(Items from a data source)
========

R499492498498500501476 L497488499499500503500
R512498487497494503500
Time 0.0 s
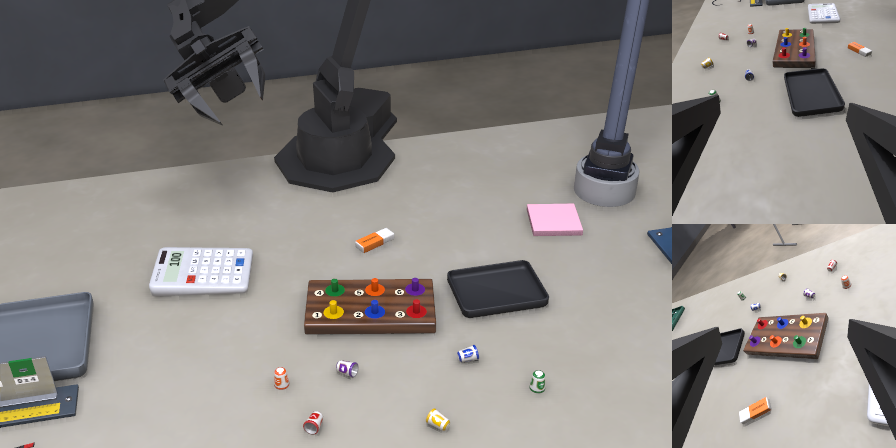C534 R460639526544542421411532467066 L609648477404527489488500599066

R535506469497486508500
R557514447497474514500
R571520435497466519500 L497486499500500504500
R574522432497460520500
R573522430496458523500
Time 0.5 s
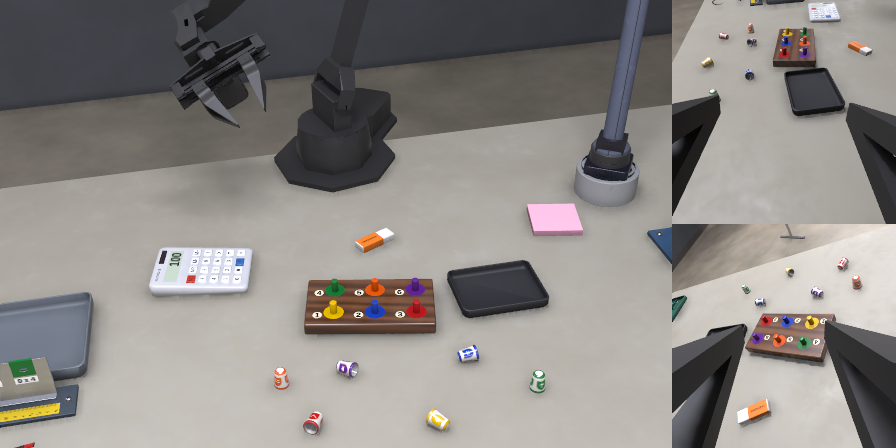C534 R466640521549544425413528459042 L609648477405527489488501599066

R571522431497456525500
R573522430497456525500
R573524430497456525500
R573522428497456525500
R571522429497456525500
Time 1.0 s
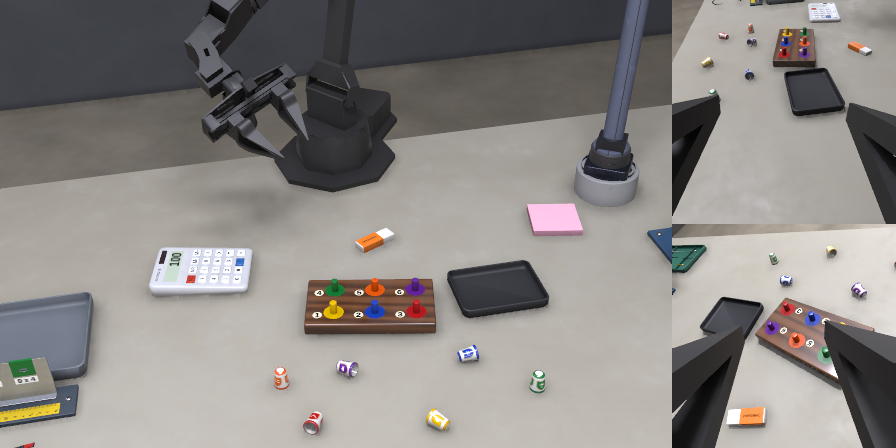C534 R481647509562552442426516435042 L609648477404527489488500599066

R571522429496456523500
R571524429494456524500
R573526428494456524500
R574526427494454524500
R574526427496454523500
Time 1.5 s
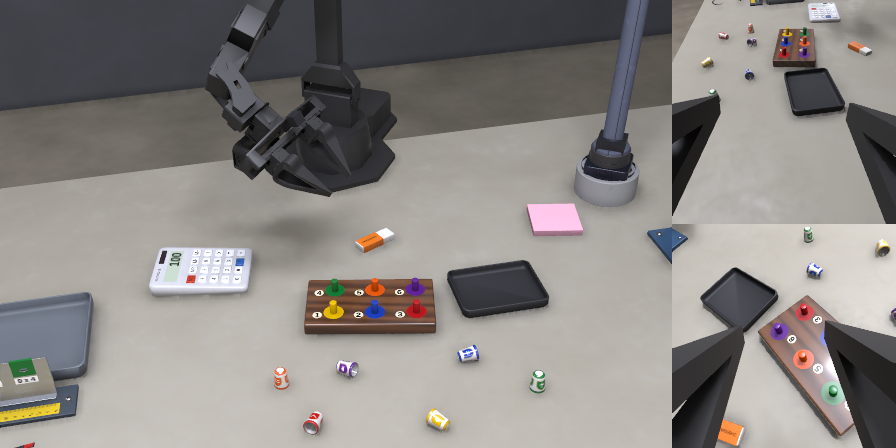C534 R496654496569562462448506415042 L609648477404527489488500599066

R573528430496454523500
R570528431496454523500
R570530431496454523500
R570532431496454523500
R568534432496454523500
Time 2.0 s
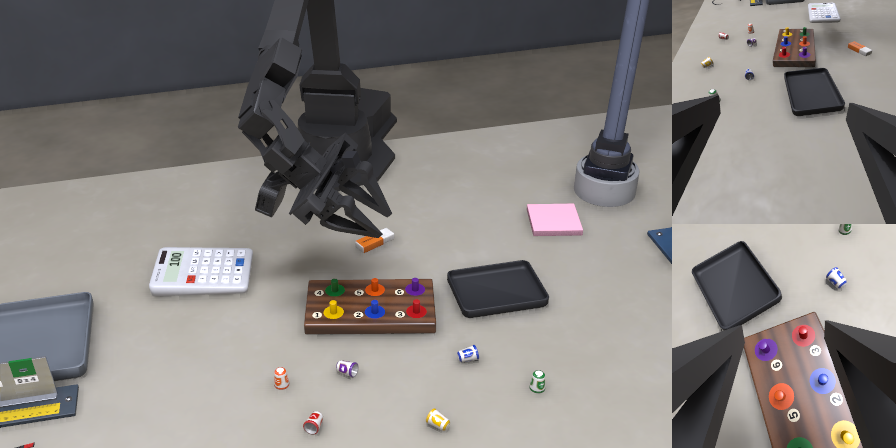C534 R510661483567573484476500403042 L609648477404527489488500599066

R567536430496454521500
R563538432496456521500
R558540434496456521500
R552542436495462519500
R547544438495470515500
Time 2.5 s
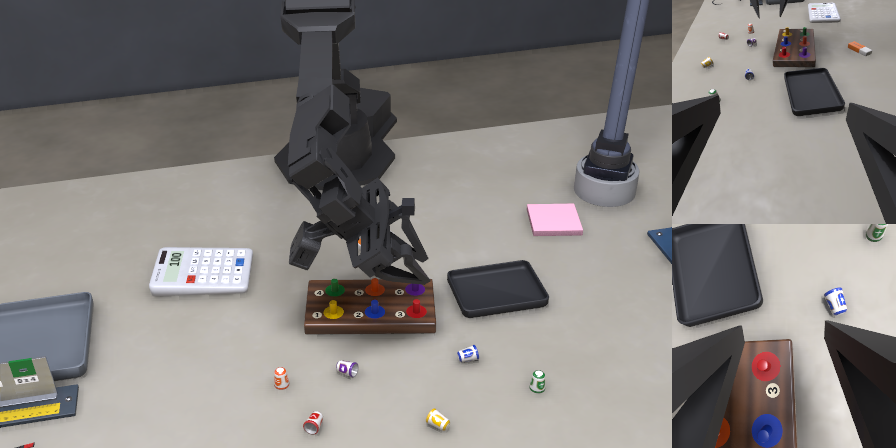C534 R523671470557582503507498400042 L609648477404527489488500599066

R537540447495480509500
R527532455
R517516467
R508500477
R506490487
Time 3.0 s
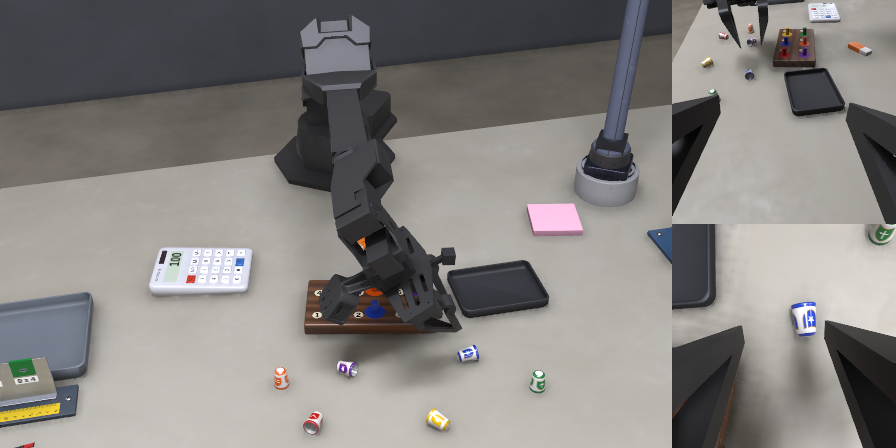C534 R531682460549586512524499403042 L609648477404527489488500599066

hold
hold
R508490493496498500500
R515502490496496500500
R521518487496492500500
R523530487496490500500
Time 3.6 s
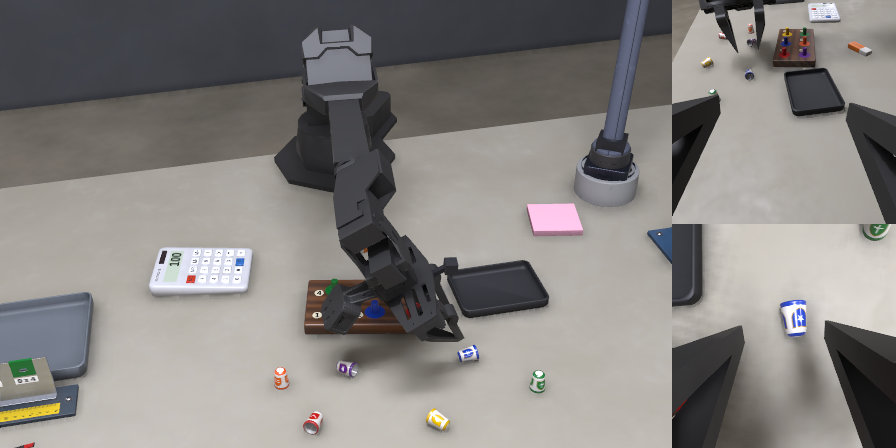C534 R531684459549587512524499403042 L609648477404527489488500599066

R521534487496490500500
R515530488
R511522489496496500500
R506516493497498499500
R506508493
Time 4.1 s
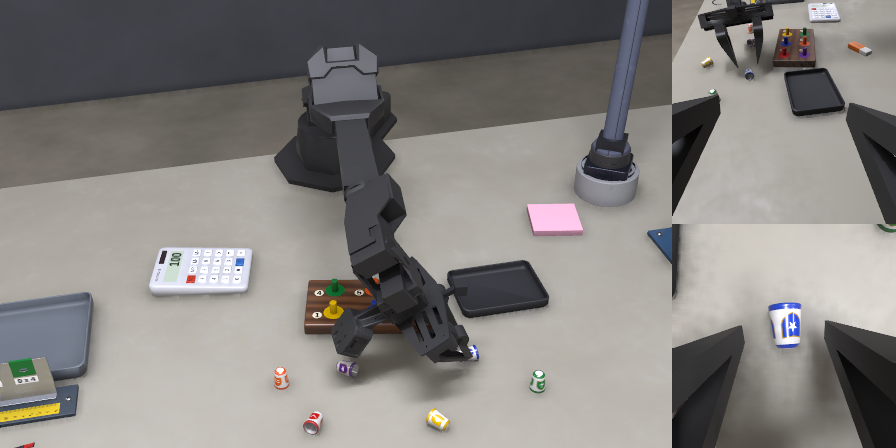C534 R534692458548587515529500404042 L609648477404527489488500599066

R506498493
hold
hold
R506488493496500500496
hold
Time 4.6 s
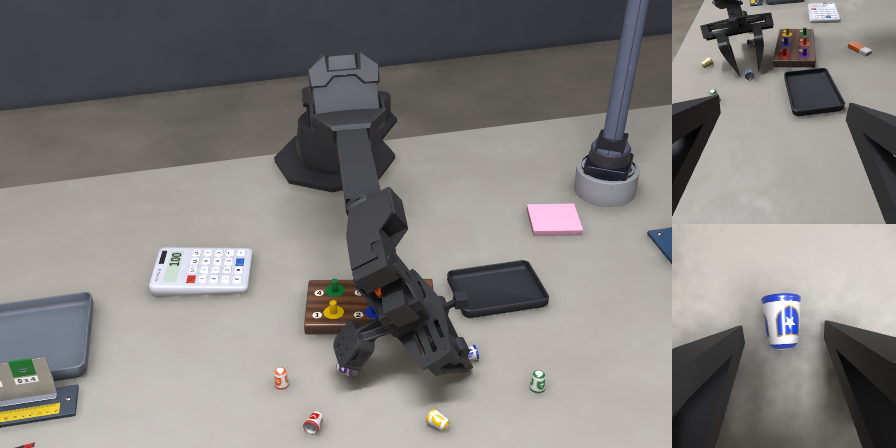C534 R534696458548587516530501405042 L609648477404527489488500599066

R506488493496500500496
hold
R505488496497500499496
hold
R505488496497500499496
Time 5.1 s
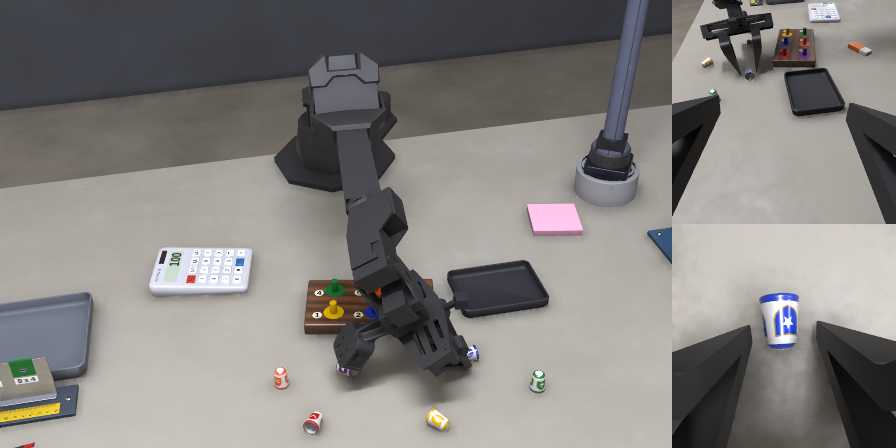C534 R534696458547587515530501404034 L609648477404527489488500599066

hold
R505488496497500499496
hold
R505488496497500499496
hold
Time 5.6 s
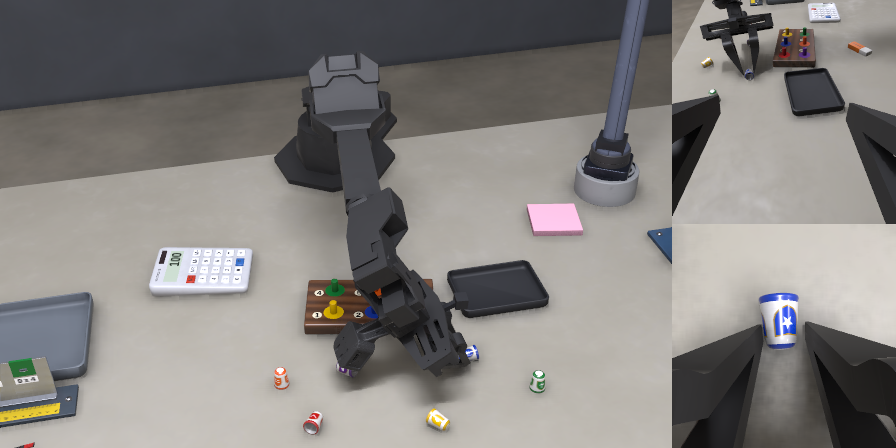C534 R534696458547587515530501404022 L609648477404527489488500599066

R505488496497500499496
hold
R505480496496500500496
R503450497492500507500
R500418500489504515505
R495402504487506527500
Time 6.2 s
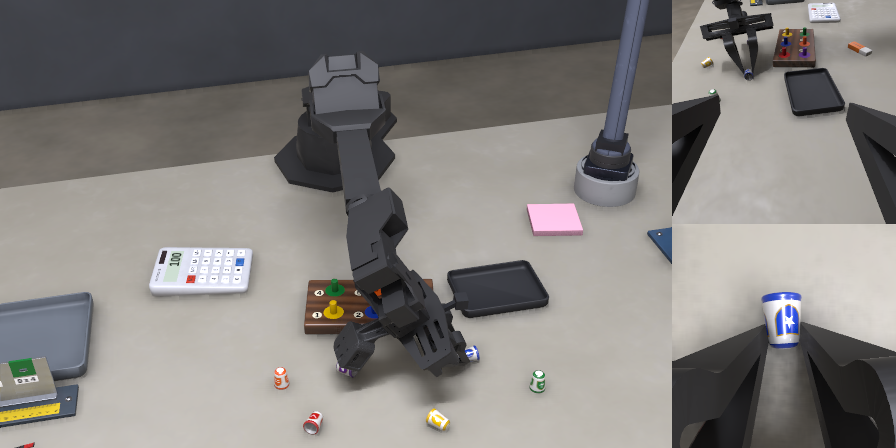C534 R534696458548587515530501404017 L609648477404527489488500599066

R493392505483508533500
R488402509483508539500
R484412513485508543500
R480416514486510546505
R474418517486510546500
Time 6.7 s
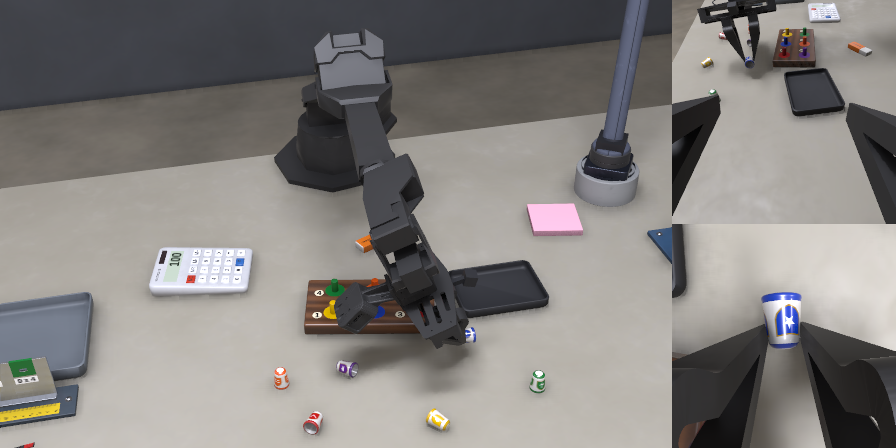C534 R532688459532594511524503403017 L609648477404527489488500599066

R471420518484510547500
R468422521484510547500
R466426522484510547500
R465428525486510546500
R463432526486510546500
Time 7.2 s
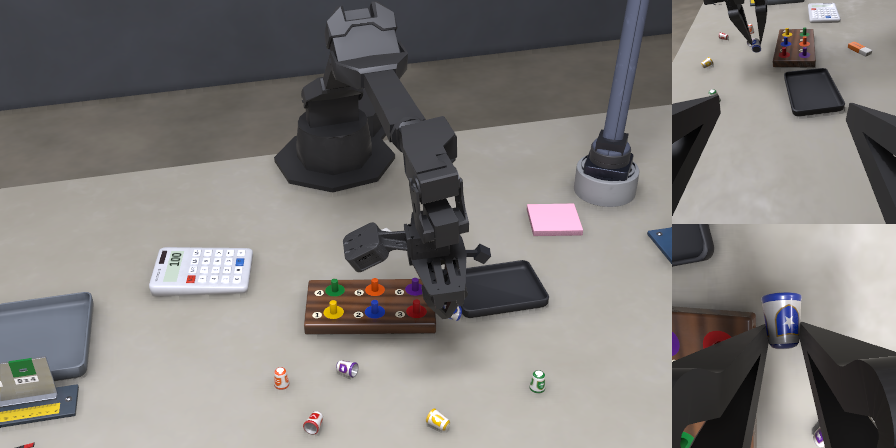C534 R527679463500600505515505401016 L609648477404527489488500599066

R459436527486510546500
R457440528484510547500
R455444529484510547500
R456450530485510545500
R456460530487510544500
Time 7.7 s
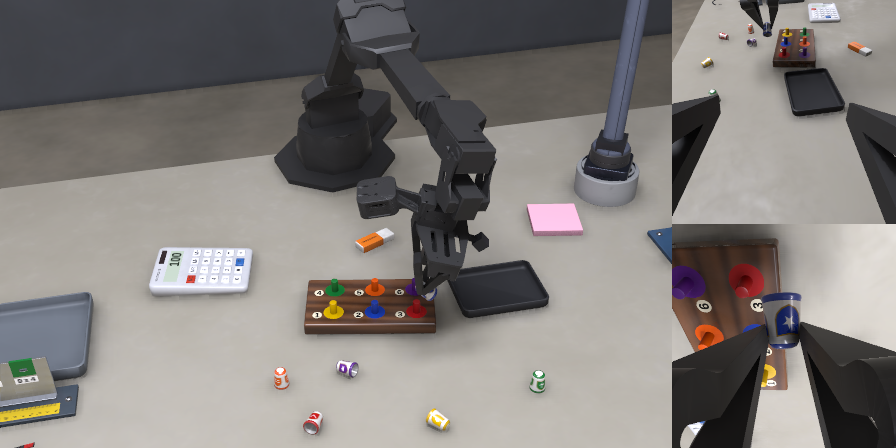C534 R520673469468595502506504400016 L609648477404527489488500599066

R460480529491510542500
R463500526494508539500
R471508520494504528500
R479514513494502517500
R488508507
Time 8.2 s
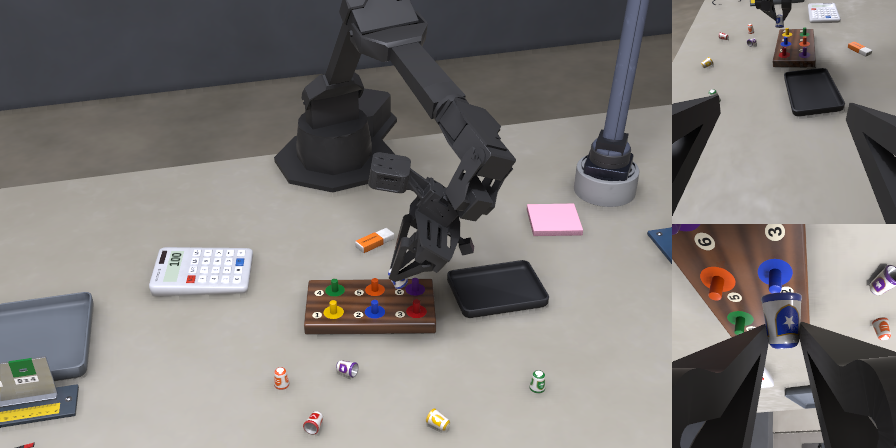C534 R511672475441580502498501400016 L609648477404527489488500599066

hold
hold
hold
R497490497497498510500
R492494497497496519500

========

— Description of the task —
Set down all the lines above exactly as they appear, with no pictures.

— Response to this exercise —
R499492498498500501476 L497488499499500503500
R512498487497494503500
Time 0.0 s
C534 R460639526544542421411532467066 L609648477404527489488500599066

R535506469497486508500
R557514447497474514500
R571520435497466519500 L497486499500500504500
R574522432497460520500
R573522430496458523500
Time 0.5 s
C534 R466640521549544425413528459042 L609648477405527489488501599066

R571522431497456525500
R573522430497456525500
R573524430497456525500
R573522428497456525500
R571522429497456525500
Time 1.0 s
C534 R481647509562552442426516435042 L609648477404527489488500599066

R571522429496456523500
R571524429494456524500
R573526428494456524500
R574526427494454524500
R574526427496454523500
Time 1.5 s
C534 R496654496569562462448506415042 L609648477404527489488500599066

R573528430496454523500
R570528431496454523500
R570530431496454523500
R570532431496454523500
R568534432496454523500
Time 2.0 s
C534 R510661483567573484476500403042 L609648477404527489488500599066

R567536430496454521500
R563538432496456521500
R558540434496456521500
R552542436495462519500
R547544438495470515500
Time 2.5 s
C534 R523671470557582503507498400042 L609648477404527489488500599066

R537540447495480509500
R527532455
R517516467
R508500477
R506490487
Time 3.0 s
C534 R531682460549586512524499403042 L609648477404527489488500599066

hold
hold
R508490493496498500500
R515502490496496500500
R521518487496492500500
R523530487496490500500
Time 3.6 s
C534 R531684459549587512524499403042 L609648477404527489488500599066

R521534487496490500500
R515530488
R511522489496496500500
R506516493497498499500
R506508493
Time 4.1 s
C534 R534692458548587515529500404042 L609648477404527489488500599066

R506498493
hold
hold
R506488493496500500496
hold
Time 4.6 s
C534 R534696458548587516530501405042 L609648477404527489488500599066

R506488493496500500496
hold
R505488496497500499496
hold
R505488496497500499496
Time 5.1 s
C534 R534696458547587515530501404034 L609648477404527489488500599066

hold
R505488496497500499496
hold
R505488496497500499496
hold
Time 5.6 s
C534 R534696458547587515530501404022 L609648477404527489488500599066

R505488496497500499496
hold
R505480496496500500496
R503450497492500507500
R500418500489504515505
R495402504487506527500
Time 6.2 s
C534 R534696458548587515530501404017 L609648477404527489488500599066

R493392505483508533500
R488402509483508539500
R484412513485508543500
R480416514486510546505
R474418517486510546500
Time 6.7 s
C534 R532688459532594511524503403017 L609648477404527489488500599066

R471420518484510547500
R468422521484510547500
R466426522484510547500
R465428525486510546500
R463432526486510546500
Time 7.2 s
C534 R527679463500600505515505401016 L609648477404527489488500599066

R459436527486510546500
R457440528484510547500
R455444529484510547500
R456450530485510545500
R456460530487510544500
Time 7.7 s
C534 R520673469468595502506504400016 L609648477404527489488500599066

R460480529491510542500
R463500526494508539500
R471508520494504528500
R479514513494502517500
R488508507
Time 8.2 s
C534 R511672475441580502498501400016 L609648477404527489488500599066

hold
hold
hold
R497490497497498510500
R492494497497496519500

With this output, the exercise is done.